LOCKING ON TO SOURCE TAGGING
Retailers certainly like the concept of source tagging products as part of their loss-prevention efforts -- yet its actual use in the supermarket industry remains low. Source tagging's benefits are easy to identify. It allows retailers to cut the labor costs generated by having their own associates place electronic article surveillance-readable tags on products.In addition, tags placed on products
August 18, 1997
ADAM BLAIR
Retailers certainly like the concept of source tagging products as part of their loss-prevention efforts -- yet its actual use in the supermarket industry remains low. Source tagging's benefits are easy to identify. It allows retailers to cut the labor costs generated by having their own associates place electronic article surveillance-readable tags on products.
In addition, tags placed on products during the manufacturing/ packaging process are less conspicuous and more difficult for would-be shoplifters to remove. Source tagging also makes fractional tagging easier, in which only a percentage of products contain "live" tags but the system still provides a high level of loss prevention.
Source tagging's potential applications also go beyond retail-level loss prevention. Tags equipped with "smart chips" could carry information detailing exactly what they are and where they have been throughout the entire supply chain.
Despite these positive views, source tagging has not yet gained widespread acceptance in supermarkets. Some large chains carry source-tagged products in high-theft categories such as health and beauty aids, film, batteries and cosmetics.
However, most manufacturers have so far been unwilling to invest in large-scale source-tagging efforts. Costs of both the tagging systems and the tags themselves, currently ranging from 3 cents to 5 cents per tag, remain a stumbling block in generating widespread retailer acceptance.
Currently, most retailers employing EAS loss-prevention systems use their own personnel to tag products, applying tags either at the warehouse or in the store.
"We've used EAS for many a year, but we're not doing source tagging," said Nick Barilla, director of loss prevention at Giant Food, Landover, Md. "We're moving toward that goal, but currently the clerks in Giant stores do the tagging."

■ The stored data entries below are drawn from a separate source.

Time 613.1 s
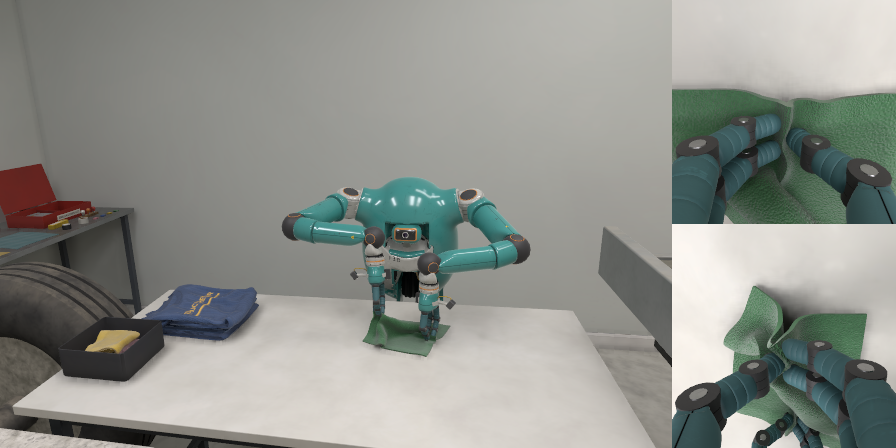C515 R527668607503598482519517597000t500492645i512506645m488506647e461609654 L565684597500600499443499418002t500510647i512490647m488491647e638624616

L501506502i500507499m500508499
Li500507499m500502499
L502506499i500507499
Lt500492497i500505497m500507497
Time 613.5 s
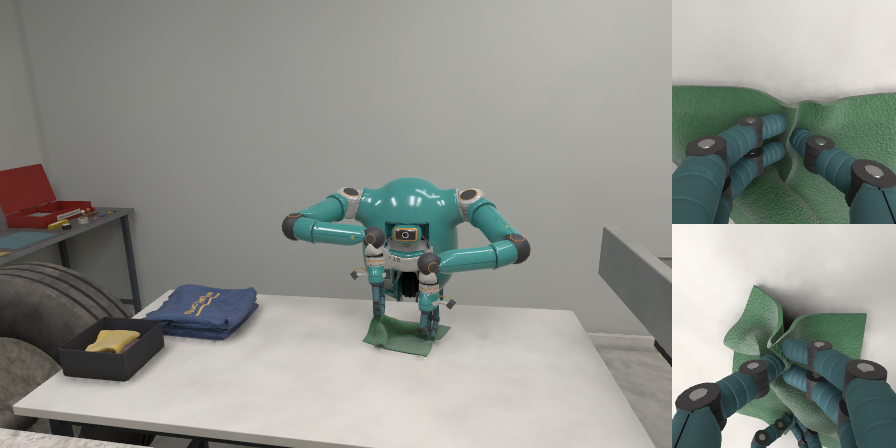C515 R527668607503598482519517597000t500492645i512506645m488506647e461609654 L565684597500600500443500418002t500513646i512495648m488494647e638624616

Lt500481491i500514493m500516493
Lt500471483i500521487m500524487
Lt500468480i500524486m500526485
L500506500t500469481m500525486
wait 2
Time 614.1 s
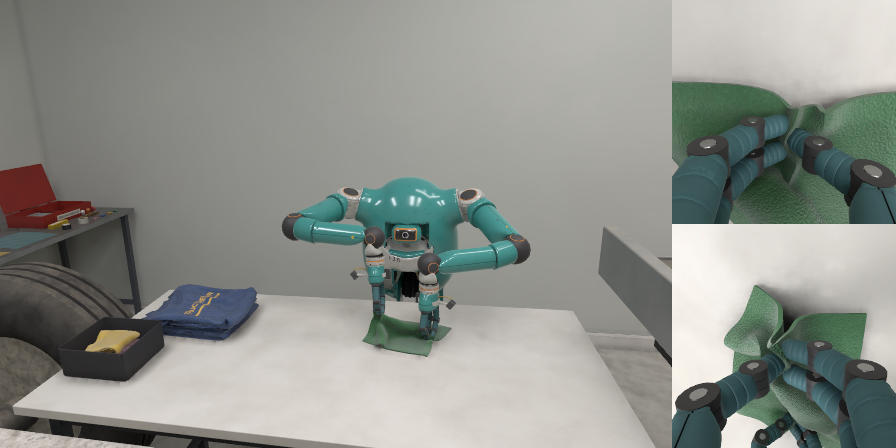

Barilla is a fan of EAS systems, noting that Giant has seen "a minimum 15% to 20% shrink reduction in stores where we have EAS. That's a nice figure and a good payback," said Barilla.
Barilla believes source tagging would make the chain's loss-prevention efforts even more efficient. "The big payback [from source tagging] is the labor cost savings. In addition, the tags themselves are more hidden on the package; therefore, it doesn't offer the would-be thief the opportunity to take the tag off the package. Plus, I believe it protects your merchandise better to tag at the source rather than at the store," said Barilla.
Food Lion, Salisbury, N.C., has also made a chainwide commitment to EAS systems, but continues to tag products itself rather than rely on source-tagged products, according to Tawn Nhan, Food Lion spokeswoman. "EAS systems, along with other loss-prevention measures such as closed-circuit television, have helped the chain reduce shrink," said Nhan.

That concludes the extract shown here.